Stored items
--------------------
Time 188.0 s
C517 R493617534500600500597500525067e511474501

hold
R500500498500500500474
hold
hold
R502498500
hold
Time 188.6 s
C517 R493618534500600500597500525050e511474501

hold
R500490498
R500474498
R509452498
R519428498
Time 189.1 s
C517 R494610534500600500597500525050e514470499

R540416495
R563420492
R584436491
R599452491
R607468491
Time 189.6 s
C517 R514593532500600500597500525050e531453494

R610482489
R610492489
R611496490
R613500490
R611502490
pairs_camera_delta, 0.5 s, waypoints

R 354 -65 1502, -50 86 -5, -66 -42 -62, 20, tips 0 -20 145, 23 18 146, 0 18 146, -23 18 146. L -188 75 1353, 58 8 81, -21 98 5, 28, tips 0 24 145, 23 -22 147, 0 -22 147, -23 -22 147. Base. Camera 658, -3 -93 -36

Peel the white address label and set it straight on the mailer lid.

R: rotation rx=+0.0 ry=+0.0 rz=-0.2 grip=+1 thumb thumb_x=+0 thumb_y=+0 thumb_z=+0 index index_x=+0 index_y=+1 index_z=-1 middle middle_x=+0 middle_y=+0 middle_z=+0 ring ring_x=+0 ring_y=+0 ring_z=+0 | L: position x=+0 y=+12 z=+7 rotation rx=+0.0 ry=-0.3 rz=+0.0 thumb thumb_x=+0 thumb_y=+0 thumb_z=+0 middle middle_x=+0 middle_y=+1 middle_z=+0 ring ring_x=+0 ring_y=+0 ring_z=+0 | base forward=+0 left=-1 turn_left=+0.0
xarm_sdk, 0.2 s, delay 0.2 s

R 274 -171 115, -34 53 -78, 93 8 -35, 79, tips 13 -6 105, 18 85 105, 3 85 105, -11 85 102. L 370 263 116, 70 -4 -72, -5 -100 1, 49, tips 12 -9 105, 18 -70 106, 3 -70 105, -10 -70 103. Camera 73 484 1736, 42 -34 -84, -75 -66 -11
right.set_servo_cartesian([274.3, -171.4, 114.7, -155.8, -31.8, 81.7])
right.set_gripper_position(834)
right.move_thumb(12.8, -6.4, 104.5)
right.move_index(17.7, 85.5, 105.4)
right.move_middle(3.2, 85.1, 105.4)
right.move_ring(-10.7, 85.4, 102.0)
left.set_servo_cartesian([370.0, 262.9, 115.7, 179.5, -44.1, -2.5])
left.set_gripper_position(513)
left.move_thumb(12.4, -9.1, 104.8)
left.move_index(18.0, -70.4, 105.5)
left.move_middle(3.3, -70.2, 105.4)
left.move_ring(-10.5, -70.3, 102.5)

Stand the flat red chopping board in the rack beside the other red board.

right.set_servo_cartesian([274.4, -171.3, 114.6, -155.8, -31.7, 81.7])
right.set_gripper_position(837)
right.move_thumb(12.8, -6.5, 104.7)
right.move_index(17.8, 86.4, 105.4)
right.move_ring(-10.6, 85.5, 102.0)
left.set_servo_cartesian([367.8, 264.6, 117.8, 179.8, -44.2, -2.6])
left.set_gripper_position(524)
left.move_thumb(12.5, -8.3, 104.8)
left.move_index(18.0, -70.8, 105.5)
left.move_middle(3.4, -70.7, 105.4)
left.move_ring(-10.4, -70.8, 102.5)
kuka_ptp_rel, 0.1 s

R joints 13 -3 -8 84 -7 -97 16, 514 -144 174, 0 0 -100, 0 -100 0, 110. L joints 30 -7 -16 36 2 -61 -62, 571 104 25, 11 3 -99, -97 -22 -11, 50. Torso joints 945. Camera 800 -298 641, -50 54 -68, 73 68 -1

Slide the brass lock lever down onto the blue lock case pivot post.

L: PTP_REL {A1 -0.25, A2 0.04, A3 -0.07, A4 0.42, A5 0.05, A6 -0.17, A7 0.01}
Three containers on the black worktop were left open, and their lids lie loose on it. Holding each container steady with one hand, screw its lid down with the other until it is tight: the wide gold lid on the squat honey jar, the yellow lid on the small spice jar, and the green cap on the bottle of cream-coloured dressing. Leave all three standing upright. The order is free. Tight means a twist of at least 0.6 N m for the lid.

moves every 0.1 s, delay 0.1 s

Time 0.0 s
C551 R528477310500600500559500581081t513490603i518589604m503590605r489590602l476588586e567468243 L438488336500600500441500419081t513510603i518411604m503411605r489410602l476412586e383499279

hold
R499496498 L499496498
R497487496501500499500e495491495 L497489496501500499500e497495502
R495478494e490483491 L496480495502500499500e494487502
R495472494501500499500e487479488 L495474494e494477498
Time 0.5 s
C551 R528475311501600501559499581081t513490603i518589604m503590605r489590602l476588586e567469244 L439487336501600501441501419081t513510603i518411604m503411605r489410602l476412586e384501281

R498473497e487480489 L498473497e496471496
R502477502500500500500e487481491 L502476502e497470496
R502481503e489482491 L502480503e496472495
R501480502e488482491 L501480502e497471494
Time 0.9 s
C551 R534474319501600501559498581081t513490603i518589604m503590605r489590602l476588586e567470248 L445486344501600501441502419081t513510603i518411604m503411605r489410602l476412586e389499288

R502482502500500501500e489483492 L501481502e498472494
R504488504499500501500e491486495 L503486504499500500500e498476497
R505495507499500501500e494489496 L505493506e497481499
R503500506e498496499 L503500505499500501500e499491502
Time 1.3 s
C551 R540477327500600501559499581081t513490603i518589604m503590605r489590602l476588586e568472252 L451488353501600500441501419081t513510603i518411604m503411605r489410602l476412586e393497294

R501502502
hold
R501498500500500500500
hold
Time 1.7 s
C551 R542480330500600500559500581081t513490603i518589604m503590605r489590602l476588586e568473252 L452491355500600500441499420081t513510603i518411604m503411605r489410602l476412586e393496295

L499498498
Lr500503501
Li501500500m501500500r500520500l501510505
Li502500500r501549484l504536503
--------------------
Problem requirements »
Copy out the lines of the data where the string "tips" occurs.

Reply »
R 354 -65 1502, -50 86 -5, -66 -42 -62, 20, tips 0 -20 145, 23 18 146, 0 18 146, -23 18 146. L -188 75 1353, 58 8 81, -21 98 5, 28, tips 0 24 145, 23 -22 147, 0 -22 147, -23 -22 147. Base. Camera 658, -3 -93 -36
R 274 -171 115, -34 53 -78, 93 8 -35, 79, tips 13 -6 105, 18 85 105, 3 85 105, -11 85 102. L 370 263 116, 70 -4 -72, -5 -100 1, 49, tips 12 -9 105, 18 -70 106, 3 -70 105, -10 -70 103. Camera 73 484 1736, 42 -34 -84, -75 -66 -11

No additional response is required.